Dans la conclusion, il est rapporté,
La surveillance basée sur le séquençage du génome entier des cas cliniques et des échantillons de poulet a amélioré notre compréhension de l'occurrence et de la dynamique des souches de Campylobacter dans la viande de poulet et de la corrélation avec des cas groupés humains. En règle générale, certaines souches n'étaient présentes dans la viande de poulet et/ou les cas humains que sur des périodes de quelques semaines ou mois, tandis que l'occurrence d'autres souches fluctuait dans le temps d'une manière qui pourrait être liée aux cycles de production dans chaque élevage de poulets. L'exemple le plus remarquable est la souche ST122#1 qui était présente chez des cas humains et dans la viande de poulet ainsi qu'à l'abattoir pendant au moins un an. La surveillance actuelle n'a pas été conçue pour élucider d'autres sources majeures d'infections et, bien que l'accent ait été mis sur la détection d’importantes épidémies, seules les épidémies liées au poulet ont été résolues car le suivi épidémiologique traditionnel s'est avéré avoir une valeur limitée. L'un des principaux impacts de la surveillance de 2019 est que l'association claire d'une proportion substantielle des cas humains à Campylobacter à la production de poulet danoise a accru la sensibilisation de l'industrie avicole. Bien que l'industrie de la volaille lutte contre Campylobacter depuis des années, cette étude, et en particulier l’importante épidémie, a conduit à de vastes initiatives et investissements ciblant Campylobacter tout au long de la chaîne de production. Ces interventions ont commencé peu de temps après l'apparition de l'épidémie et sont toujours en cours, ce qui est essentiel pour obtenir une diminution prononcée de la présence de Campylobacter dans la viande de poulet.

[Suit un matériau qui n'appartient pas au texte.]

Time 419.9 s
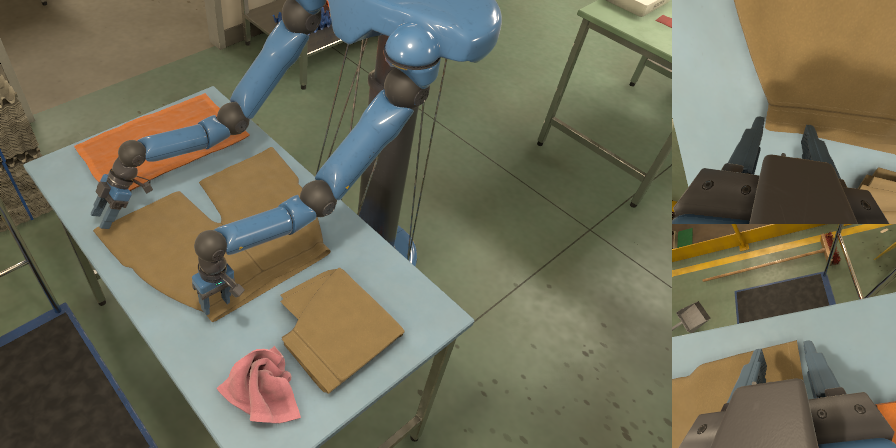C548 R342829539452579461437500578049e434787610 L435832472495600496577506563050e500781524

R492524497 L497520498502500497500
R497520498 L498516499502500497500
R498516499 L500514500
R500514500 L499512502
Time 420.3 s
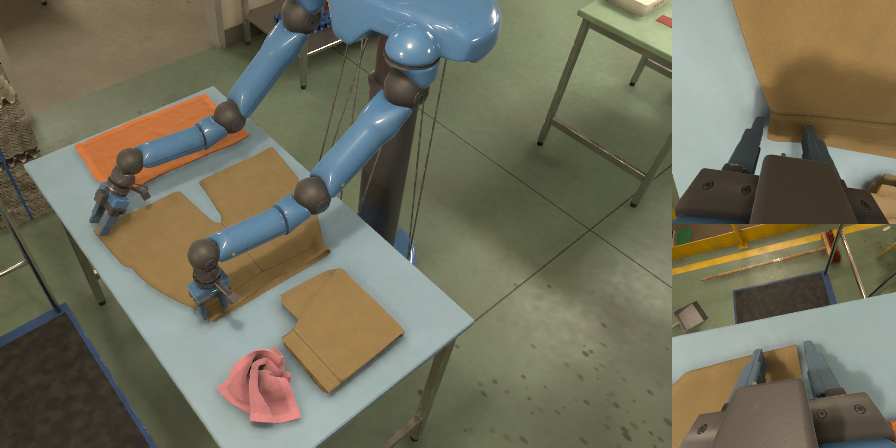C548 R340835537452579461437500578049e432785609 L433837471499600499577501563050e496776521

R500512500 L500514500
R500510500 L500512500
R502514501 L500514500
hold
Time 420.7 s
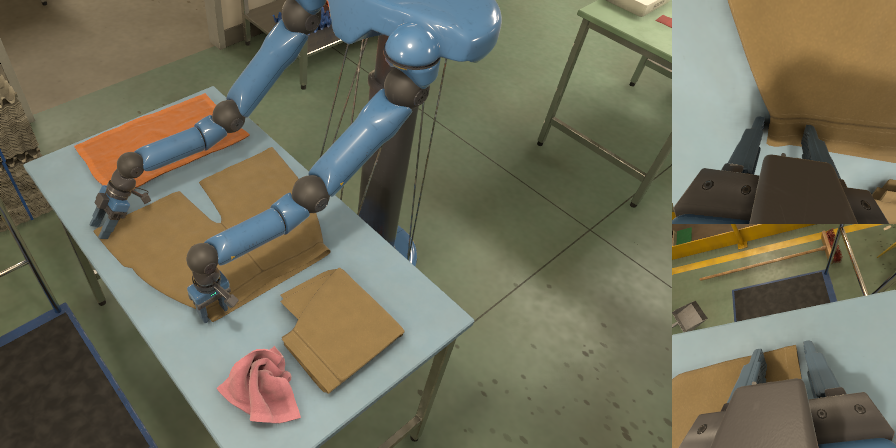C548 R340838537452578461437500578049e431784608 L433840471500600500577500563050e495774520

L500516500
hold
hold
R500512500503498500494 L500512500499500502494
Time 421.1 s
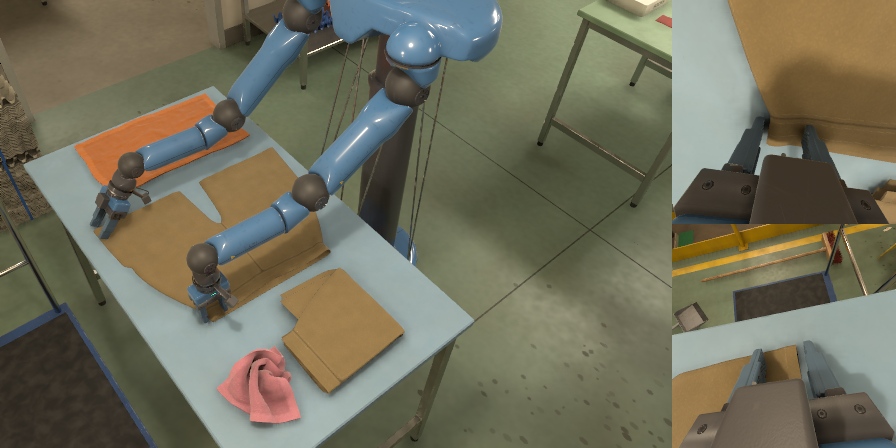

De plus, les enquêtes de suivi ont conduit à de nouvelles connaissances et ont soulevé plusieurs questions concernant l'épidémiologie de Campylobacter ainsi que sur les caractéristiques de la souche épidémique spécifique, qui devraient être abordées dans de futures études. Espérons que cette connaissance et cette sensibilisation conduiront à une diminution des cas humains danois de campylobactériose associés au poulet dans les années à venir.